To obtain these goals, a multilevel modeling approach will be followed, starting from accurate calculations at the Density functional theory (DFT) level. These techniques solve the quantum mechanical electronic structure problem and allow to distinguish between different types of interactions both inter- and intramolecular. At this level small model systems will be used for the polymers. At a next step, the system may be upscaled towards a true environment of the biocompatible polymers and water. Such calculations need to be performed using force fields which allow to follow the interactions at play at more realistic time scales, which can reach the nanosecond timescale in contrast to DFT which only allows for a few 100’s of picoseconds, while accounting for a more realistic environments.

Finally the multilevel approach will allow to obtain a deep understanding into the molecular configurations of the nanofiber, the API and solvent, to pinpoint the crucial interactions which are important in using the APIs in realistic conditions.

The calculations will be performed at the Center for molecular modeling with available software packages. The student will be actively coached to get familiar with the modeling programs. The calculations will performed on the high-performance computing facilities of the UGent and the GPU facilities of the Vrije Universiteit Brussel (VUB).

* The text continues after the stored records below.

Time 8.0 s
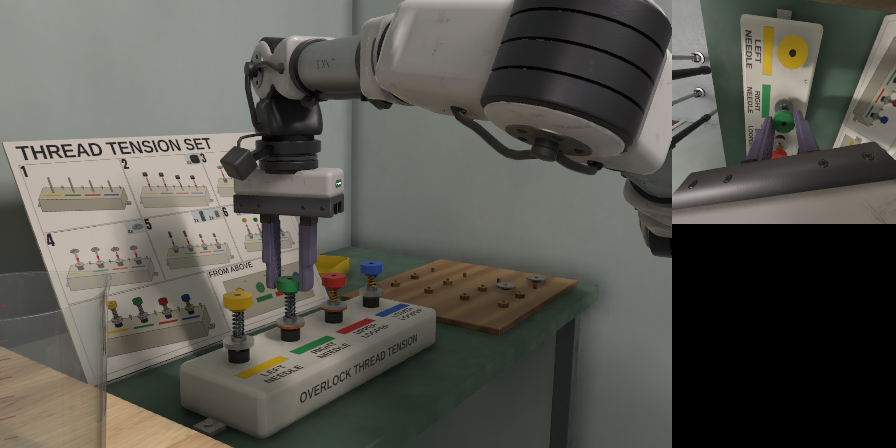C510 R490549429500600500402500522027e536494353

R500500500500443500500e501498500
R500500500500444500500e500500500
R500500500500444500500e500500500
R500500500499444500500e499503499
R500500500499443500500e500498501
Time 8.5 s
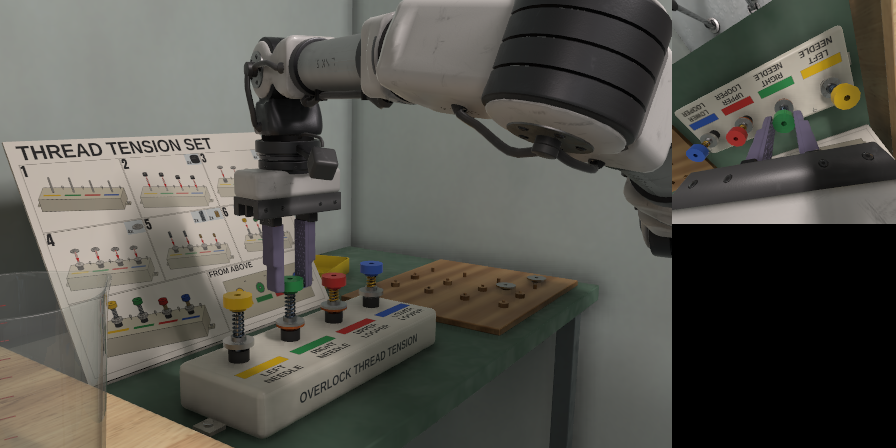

The Center for molecular modeling has already expertise in modeling poly-oxazolines.1–3 Furthermore the research group of Prof. Karen De Clerck, with its expertise in the solvent electrospinning technique, has an active collaboration with the CMM, to unravel interactions between dyes in solvents.

Aspects
Master of Science in Biomedical Engineering:
API’s are an important class of pharmaceuticals which suffer from poor solubility within the body, the use of nanofibers to enhance API uptake rates and delivery capacities is key in developing strategies to counter these problems.

Master of Science in Chemical Engineering:
Knowledge about interactions between API’s and nanofibers allows to enhance our chemical technological knowledge, e.g. on the meso-scale regarding multi-scale design of polymer based processes

Master of Science in Sustainable Materials Engineering :
Design of nanofibers and their functional properties in order to enhance API delivery capacities within the body and increase the interactions between material and API.

Master of Science in Textile Engineering:
Nanofibers of Poly(2-alkyl-oxazolines) provide access to bio-degradable nanoparticles which can be used in API delivery systems to counter the poor solubility of these pharmaceuticals. Design and production of nanofibers and the produced interactions with API’s are key in further development and use of these nanofibers in pharmaceutical industry.